The next place I want to share with you is Nuvrei Cafe. A Portland favorite, Nuvrei Bakery has supplied wefts of heavenly baked fragrances out of their basement vents for years. Until recently, all you could do is stand atop the vents, late at night, letting it soak in your clothes and hope that the person you are going home to notices and wants to nibble on you. OR, buy their goods in local places. Now, you can enter their cafe and order things from them, fresh. Croissant sandwiches, a rainbow of macaroons, artisan coffee and bacon cheddar biscuits. Just a few delights to enjoy when you stop by, and be sure to “check-in” on foursquare to the smelly-good vent, it’s on there. ha!

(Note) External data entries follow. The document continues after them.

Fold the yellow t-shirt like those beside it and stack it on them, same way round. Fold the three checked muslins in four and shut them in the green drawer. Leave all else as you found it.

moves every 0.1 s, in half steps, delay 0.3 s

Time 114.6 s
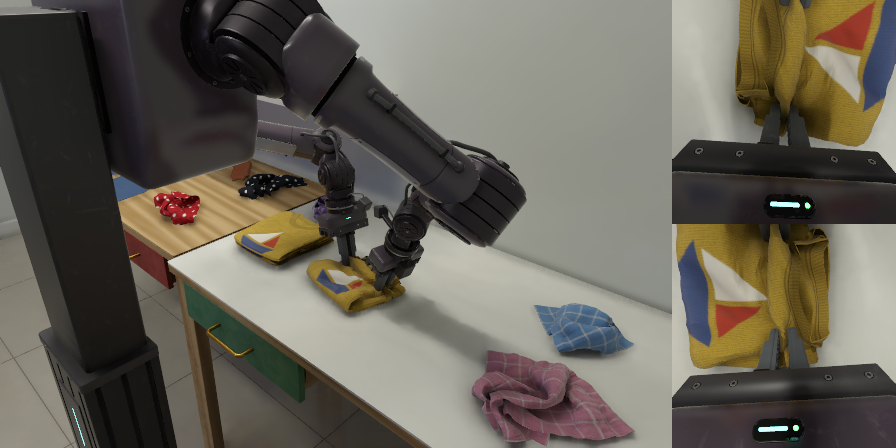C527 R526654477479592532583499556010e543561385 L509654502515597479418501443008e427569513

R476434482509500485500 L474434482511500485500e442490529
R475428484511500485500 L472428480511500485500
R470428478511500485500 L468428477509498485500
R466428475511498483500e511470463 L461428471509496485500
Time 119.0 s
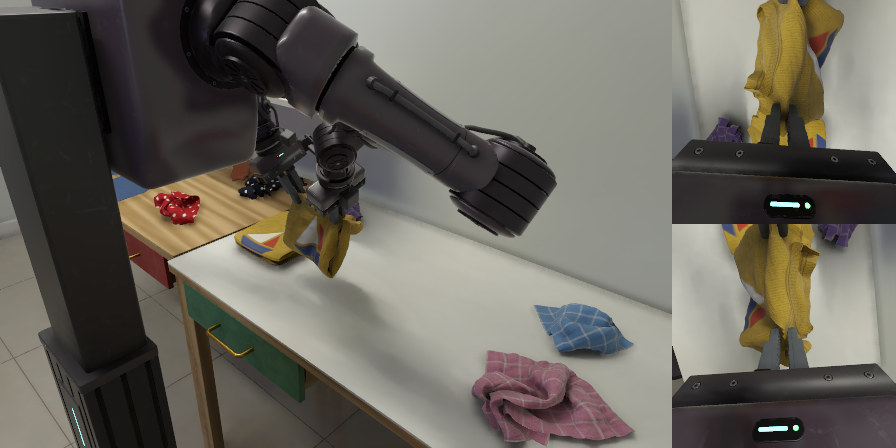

In addition to going out all the time, I hear that you can also buy food for the home. Not sure what that’s about, but here are some occasions where other people tried to show me.
Antipasti anyone!? How in the name of jeebus can you go wrong with salty meats, fatty-wet cheese, herbs and veggies all on one plate!? OH! That’s right; you add olives. You might as well cover the damn plate in pickle juice and whatever other ass-liquid you can find. I managed to pick around the leaking olive juice (that I do not olive juice.. get it?) and enjoyed some mozzarella and sopresatta. Thanks, team.
One thing that I will usually skip over on a menu (besides pickles and pizzle) is French onion soup. I love it. It’s just that everyone seems to think they can tweak it and flip it and play with it and it will still be awesome, and 17 times out of 19 they are wrong! Just make it right. Like this bowl of yumminess my mouth made love to recently. Slow-cooked sweet onions (but still mean enough to make you cry), wine, blah blah blah… garlic, bread, cheese, bake. Eat. The secret is the KISS method (keep it simple stupid).
In addition to pretty, cooked things at home, you can also slap together your own charcuterie. I don’t normally take on such a task, for fear of picking out terrible things, but if someone comes to my door with a surprise brown bag of food, I will certainly take notes. Here, a foie gras torchon, Pierre Robert cheese (try it asap), duck breast proscuitto, heirloom cherry tomatoes and a mini baguette. If any of this sounds good to you, then we should hang out immediately. Otherwise, I’m a fairly busy person, and I wish you the best in life.
I like to eat mussels (a recent development) and North 45 has a great collection on their menu. If you can make it past the smell of fried fish, raw oysters and bivalve steam that clotheslines you when you walk in, then you are in for a treat! Check their menu and eat things! Eat all the things!

I can’t lie to you and say that the gorgeous duck confit leg in the next picture was a normal size meal, it was in fact the starter for the evening. I hung out with this little guy for as long as it took me to inhale two Manhattans and a margarita. Then we went to dinner. That is how we roll. If you want to gobble down some fatty quacker yourself, head to Hotel Modera and grab a table in their restaurant, Nel Centro. If you come to visit me, you should stay at that hotel too. It’s a lovely place and there is much more modern art and way less cat hair than my Pearly apartment.
And, finally, the age-old culinary boner: the pickle.
I hate them. BUT, I still try them whenever possible. This lovely beauty comes from Meat Cheese Bread, and tasted like… a pickle (crappy). I will say, however, that my lunch date did provide his stamp of approval on it, so if you want a swell, salty snack head over and hunker down!